Oil&Gas Materials 23 August 2007 19:48 (UTC +04:00)

Azerbaijan, Baku / Тrend corr A. Badalova / Foreign experts forecast a consensus on Caspian Sea's status will not be achieved on the Summit of Caspian Sea's Littoral Countries to be held in Teheran on 16 October.

"Adoption of a resolution will take a plenty of time," a British expert, the editor of the Nefte Compass, Michael Ritchie, said on 23 August.

The summit in Teheran will be the second. During the first summit in Ashgabat in April 2002 the Presidents agreed to hold such meetings annually. However, a regularly summit has not been held yet so far.

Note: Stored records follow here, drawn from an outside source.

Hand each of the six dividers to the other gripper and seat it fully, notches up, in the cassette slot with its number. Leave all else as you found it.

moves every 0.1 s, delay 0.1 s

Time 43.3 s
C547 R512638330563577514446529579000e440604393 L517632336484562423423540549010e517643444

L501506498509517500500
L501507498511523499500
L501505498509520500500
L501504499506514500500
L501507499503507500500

During this period Iran, Azerbaijan, and Turkmenistan changed their presidents.

" Turkmenistan and Iran are not likely to change their positions regarding the status of the Caspian Sea," he said.

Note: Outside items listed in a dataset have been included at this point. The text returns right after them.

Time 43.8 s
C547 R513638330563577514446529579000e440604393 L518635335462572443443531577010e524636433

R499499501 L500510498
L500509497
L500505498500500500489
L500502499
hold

Ritchie believes that change of administration in Turkmenistan is a good opportunity to achieve an agreement with other countries, namely Azerbaijan, Russia, and Kazakhstan.

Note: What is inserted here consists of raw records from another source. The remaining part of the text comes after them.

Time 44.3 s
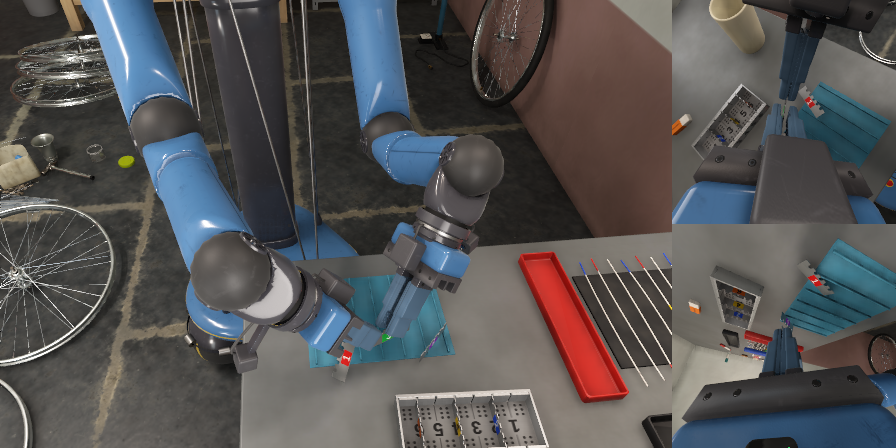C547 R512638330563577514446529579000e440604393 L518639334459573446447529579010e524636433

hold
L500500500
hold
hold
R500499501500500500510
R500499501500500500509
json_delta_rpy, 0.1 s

But the process will be very slow," he said.

Before the USSR collapsed the Caspian Sea's legal status was based on Soviet-Iranian agreements of 1921 and 1940. Now, lack of the parameters of delimitation of oil and gas prospective fields among the littoral countries resulted in the necessity of a new status of the sea based on a consensus among the all five littoral countries ( Azerbaijan, Russia, Turkmenistan, Kazakhstan, and Iran).